Allow configuring TPM init container security context

[jmbass]

Summary

• keep the TPM plugin and SPIRE server non-root while letting the init copy run as root by default (and remain tunable)
• add values to customize the init container security context, mount path, state directory, and chown behavior to fit strict clusters
• update helpers, configmap references, documentation, and chart metadata to surface the new controls

Testing

• helm lint charts/spire

[kfox1111]

Hello. Thanks for contributing to the chart.

I'm a little confused as to what is being attempted to be accomplished.

I believe the tpm plugin has to be run as root to function properly. But the current design of spire requires spire itself to exec the tpm plugin, so it has to run as root too for that to happen.

Am I missing something?

[jmbass]

@kfox1111 Hi! Appreciate the quick review, and happy to clarify.

The SPIRE agent needs root access when it talks to /dev/tpm*, but this patch is in the server chart. The tpm_direct node-attestor plugin that the server execs never touches the TPM device; it only validates the payloads coming from the agents and keeps some state in /run/spire/data.

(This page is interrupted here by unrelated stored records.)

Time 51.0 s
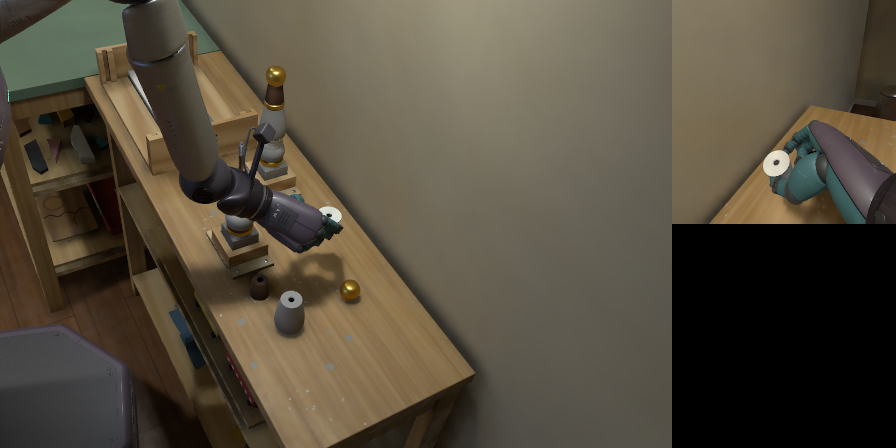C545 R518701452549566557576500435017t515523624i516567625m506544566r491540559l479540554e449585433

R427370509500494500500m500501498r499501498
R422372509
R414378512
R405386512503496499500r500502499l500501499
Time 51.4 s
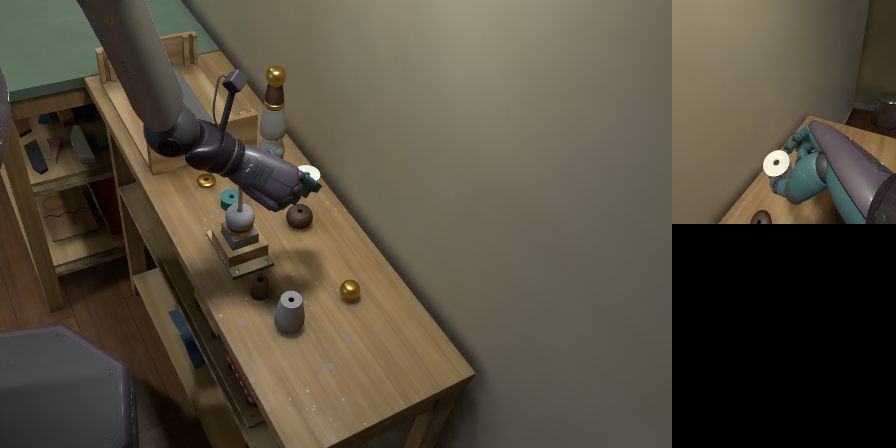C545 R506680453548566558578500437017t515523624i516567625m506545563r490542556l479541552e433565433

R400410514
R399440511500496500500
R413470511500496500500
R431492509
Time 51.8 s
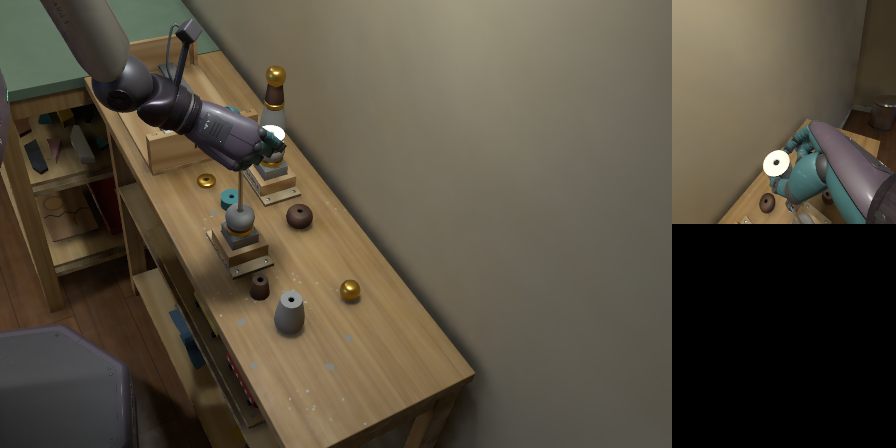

We’ve been running spire-server (and the plugin it forks) as an arbitrary non-root UID successfully as long as the staged files are owned by that UID.

The issue was the init container that copies the plugin onto the PVC. It inherited the server’s non-root UID, but the PVC surfaces as root-owned on hardened clusters, so the copy (and the directory creation) failed. The new initSecurityContext lets us run the init container as root by default just long enough to copy the binary and chown the state directory back to the pod UID/GID. If a downstream already has a writable location they can override that value and keep the init container non-root as well. The main server container—and the TPM plugin it execs—remain non-root throughout.

[kfox1111]

Oh, right. ok....

Could it be that we just need to move the existing initContainer, name: chown
up in the list so it happens before the tpm plugin so the state dir is the right user before the mkdirs?

[jmbass]

Thanks for your response and insights.

You’re right to look at the existing chown init container but I think that unfortunately it doesn’t help in the cases that fail:

It’s only rendered when $needsChown is true. $needsChown is set when the pod-level runAsUser isn’t defined. In our hardened clusters we explicitly set podSecurityContext.runAsUser: 1000, so $needsChown is false and that init container is not emitted at all :( . I think moving it earlier wouldn't change that.

Even when it is present, it currently runs chown -R … /var/lib/spire here. I understand that this path is used for the legacy datastore.. it never touches /run/spire/data/tpm-direct, so the plugin directories would still be owned by root.

Most importantly, the copy step fails before any later init containers run. The TPM init container inherits the pod’s non-root UID, so cp {{ .Values.nodeAttestor.tpmDirect.pluginPath }} {{ $tpmPluginDst }} here hits a permission error on the root-owned PVC before a separate chown container could fix anything.
That’s why the patch gives the TPM init container its own initSecurityContext (defaults to UID/GID 0) and a chownAfterCopy toggle. It can write the files, chown them to the pod’s UID, and then the main spire-server container keeps running non-root exactly as before.

[kfox1111]

we could fix up he chown to make sure all the important bits are the right permissions.

I'm a little confused why the pvc would be root owned though, unless it was created initially as root, then the chart was upgraded to use a different user? That could be a problem in other configs too?

This patch also makes several things configurable that are internal implementation details. Is there actually a need to configure those things?

[faisal-memon]

@jmbass Do you have time to follow up on the comments on this pr?